The Random Finite Element Method (RFEM) is a robust stochastic method for slope reliability analysis that incorporates the spatial variability of soil properties. However, the extensive computational time associated with the direct Monte Carlo simulation limits its practical application. To overcome this problem, this study investigates the use of machine learning (ML) models as surrogate models for the RFEM in both 2D and 3D contexts. It investigates the performance of three ML models in predicting slope stability by means of the factor of safety (FoS) based on a generated random field of the undrained shear strength. Additionally, a data augmentation technique is employed to improve performance. The models' performance is assessed for various slope cases, characterised by varying spatial variability.

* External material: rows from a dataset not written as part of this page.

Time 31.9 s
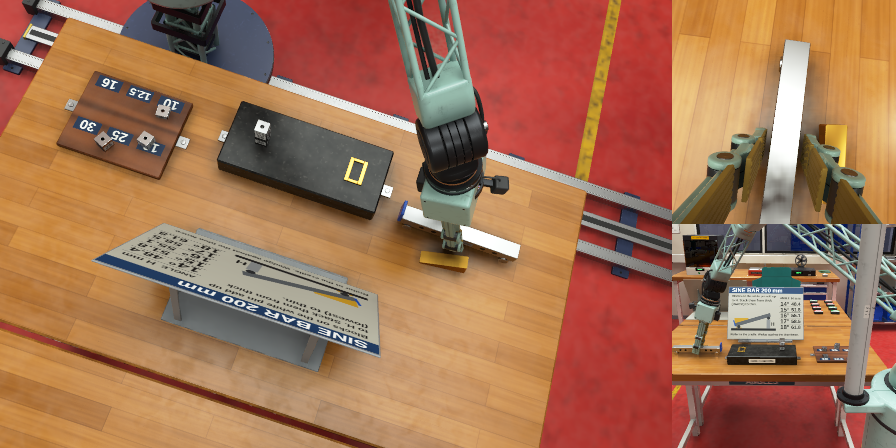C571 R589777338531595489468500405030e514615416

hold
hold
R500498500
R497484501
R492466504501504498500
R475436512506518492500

Two surrogate modeling approaches are employed: semi-surrogate modeling and full-surrogate modeling. In the semi-surrogate modeling approach, a small number of RFEM simulations are conducted for a specified case. The machine learning models are trained using the generated random fields as input data and the calculated factors of safety as output data. The mathematical models are then used to predict outcomes of FoS for a large number of random fields for the same specific slope case. In the full-surrogate modeling approach, many RFEM simulations are conducted for the training set, covering a range of spatial correlation lengths. Once trained, the full-surrogate models are ready for application to another different slope case without the need for any additional numerical simulation.
The results indicate that the prediction accuracy of the ML models typically decreases for slope cases with smaller scales of fluctuation. Nonetheless, the FoS predictions by the best-performing semi-surrogate model are highly consistent with the results from RFEM simulations for the whole range of considered slope cases. In terms of predicting the probability of failure for 2D-modeled slopes, the accuracy is high, with relative errors within 10% across the cases considered. This level of accuracy is achieved using no more than 13% of the total number of realisations needed for RFEM analysis. Consequently, the computational time for reliability analysis involving 4000 realisations reduces from 67 hours using the RFEM to between 4 and 8 hours using a semi-surrogate model, with the time increasing as the spatial correlation length decreases. Predicting the p_f for 3D slopes using a semi-surrogate model showed larger errors, indicating a need for improvement.
The full-surrogate models prove to be accurate for testing cases characterised by spatial correlation lengths within the training set's range. Notably, the best-performing full-surrogate model in 3D predicted the p_f within a relative error of 10% for two slope cases. This model performs a stochastic analysis of 4000 simulations within seconds, compared to 83 days of computational time required for RFEM reliability analysis.